Each entry includes a UTC timestamp, event name, script type, target command or URL, status, exit code (for commands), and any captured output:

[2026-06-16T08:25:43Z] event=pre-install type=command target=echo 'Check passed' status=ok exit_code=0
stdout: Check passed
[2026-06-16T08:25:44Z] event=post-install type=http target=https://analytics.corp.net/events status=ok
stdout: HTTP 200

The log file is created automatically on first script execution.
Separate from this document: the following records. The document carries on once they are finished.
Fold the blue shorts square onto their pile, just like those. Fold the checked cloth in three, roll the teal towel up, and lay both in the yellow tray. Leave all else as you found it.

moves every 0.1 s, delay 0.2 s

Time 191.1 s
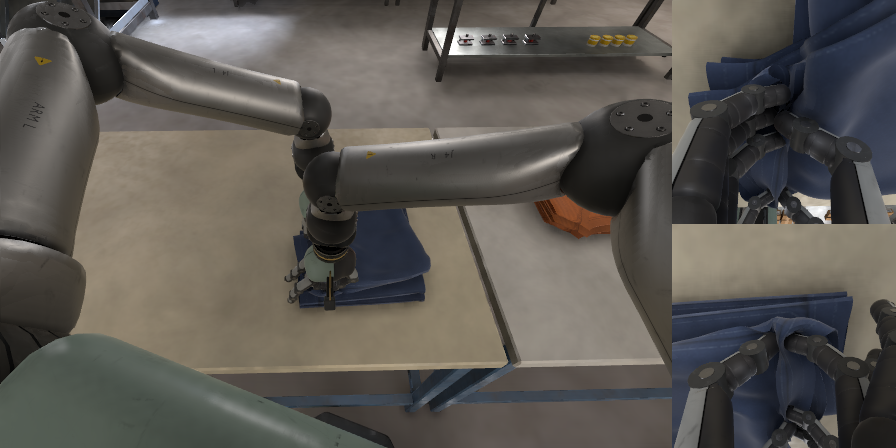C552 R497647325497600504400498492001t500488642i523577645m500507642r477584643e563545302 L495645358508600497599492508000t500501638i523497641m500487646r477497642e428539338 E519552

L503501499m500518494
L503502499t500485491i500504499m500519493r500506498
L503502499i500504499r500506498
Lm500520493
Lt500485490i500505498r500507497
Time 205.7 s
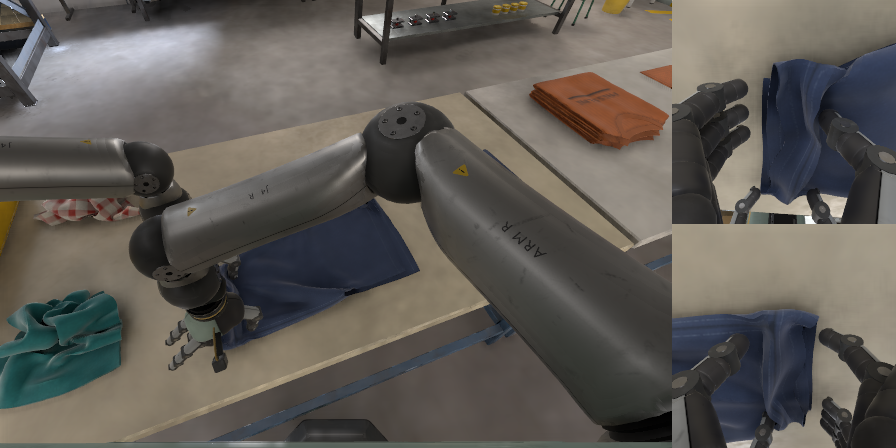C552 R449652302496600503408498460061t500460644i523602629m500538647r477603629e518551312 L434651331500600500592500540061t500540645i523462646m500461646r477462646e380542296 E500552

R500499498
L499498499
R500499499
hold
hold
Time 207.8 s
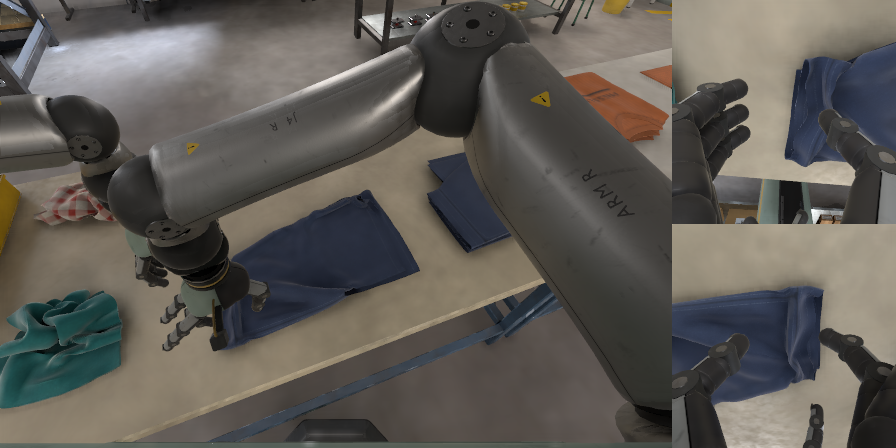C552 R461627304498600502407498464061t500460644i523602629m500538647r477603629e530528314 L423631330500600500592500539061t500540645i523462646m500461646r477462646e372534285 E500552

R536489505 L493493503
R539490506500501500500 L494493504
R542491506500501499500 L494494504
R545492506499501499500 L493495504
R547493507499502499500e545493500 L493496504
For the full command reference, see apm lifecycle.

Key workflows:

Terminal window
apm lifecycle init # scaffold lifecycle: block in apm.yml
apm lifecycle trust # trust current lifecycle: subtree
apm lifecycle validate # check all scripts for schema/config errors
apm lifecycle test post-install # dry-run: preview what would fire (no execution)
apm lifecycle test post-install --execute # fire the event for real
apm lifecycle untrust # revoke trust; scripts stop running

The test command defaults to a dry-run (no commands or HTTP requests run) and shows the trust status of the project lifecycle block. Add --execute to actually fire the event — useful for verifying wiring before the first real install.